Julian Assange Of WikiLeaks Granted Bail; Swedish Prosecutors Appeal
Moments ago, a British Court decision granted WikiLeaks’ leader Julian Assange bail, inciting loud and exuberant cheers from a mob beyond the courthouse doors. The decision came with some strict conditions: £200,000 (approximately $315,900 US) in security, £40,000 (approx. $63,180 US) in surety from two people, ‘a curfew, daily reporting to police, and a surrender of his passport’.
Swedish prosecutors were given two hours to appeal the decision, and the Guardian is reporting that they have in fact opted to do so. As a result Assange heads back to his prison cell until the appeal is heard at the High Court. Assange’s attorney, Mark Stevens, added that the £200,000 could not be paid by check (as checks take seven days to clear). Therefore Assange was headed to jail regardless of the appeal, only so that he could find a way of producing the security in cash. To date, a total of £1 million in sureties have been pledged to support Assange’s bail application.

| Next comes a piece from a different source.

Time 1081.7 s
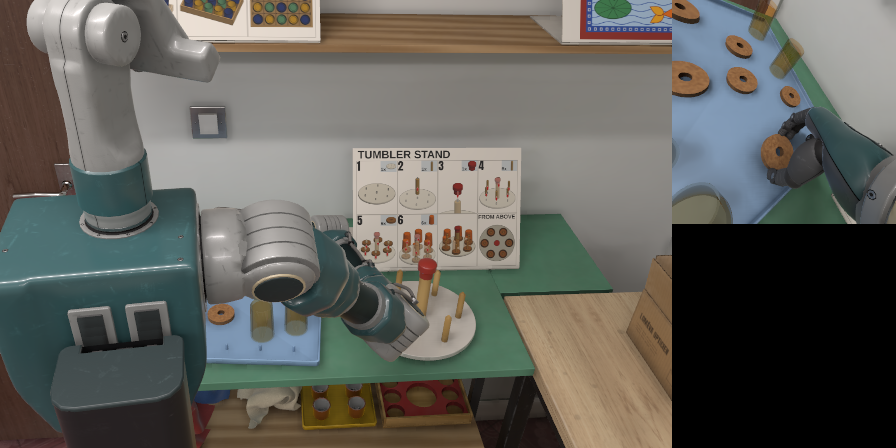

Stevens had this to say about the Swedish appeal:
“They [the Swedish authorities] clearly will not spare any expense to keep Mr Assange in jail.”

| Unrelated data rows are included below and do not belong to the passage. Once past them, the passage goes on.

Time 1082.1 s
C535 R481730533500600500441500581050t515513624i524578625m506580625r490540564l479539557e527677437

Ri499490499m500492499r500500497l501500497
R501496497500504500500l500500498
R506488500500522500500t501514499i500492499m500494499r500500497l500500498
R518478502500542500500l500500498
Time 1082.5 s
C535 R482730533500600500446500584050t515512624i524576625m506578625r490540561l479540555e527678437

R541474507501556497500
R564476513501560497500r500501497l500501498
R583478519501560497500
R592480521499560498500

“This is really turning in to a show trial. We will be in court in the next 48 hours, they haven’t given us the courtesy to say when. It is an unfortunate state of affairs … but given their history of persecuting Mr Assange, it is perhaps not surprising.”

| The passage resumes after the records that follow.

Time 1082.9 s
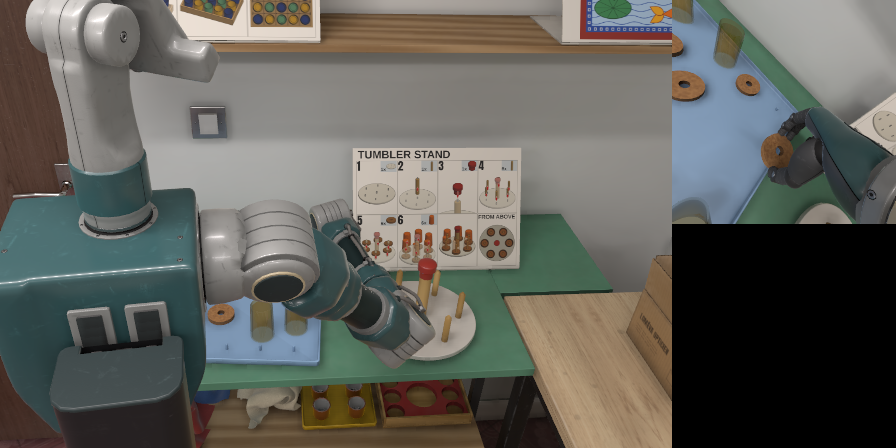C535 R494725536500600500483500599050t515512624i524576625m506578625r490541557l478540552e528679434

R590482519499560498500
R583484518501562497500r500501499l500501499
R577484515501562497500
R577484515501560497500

Sarah Ludford, the Liberal Democrat European justice and human rights spokeswoman, wrote a letter to the Guardian today asserting that Sweden is misusing the European Arrest Warrant (EAW) — using it for a fishing expedition — and thereby undermining the integrity of the EAW process. She states that:
“the EAW is restricted to ‘the purposes of conducting a criminal prosecution’, which must mean imminent charge followed by trial. If your reports are correct that the Swedish request for extradition of Assange under an EAW is ‘to face questioning’ or for ‘interview’, this would appear to conflict with the high court case of Asztaslos last February, which confirmed that it is not a legitimate purpose for an EAW to be used to conduct an investigation to see whether that person should be prosecuted.”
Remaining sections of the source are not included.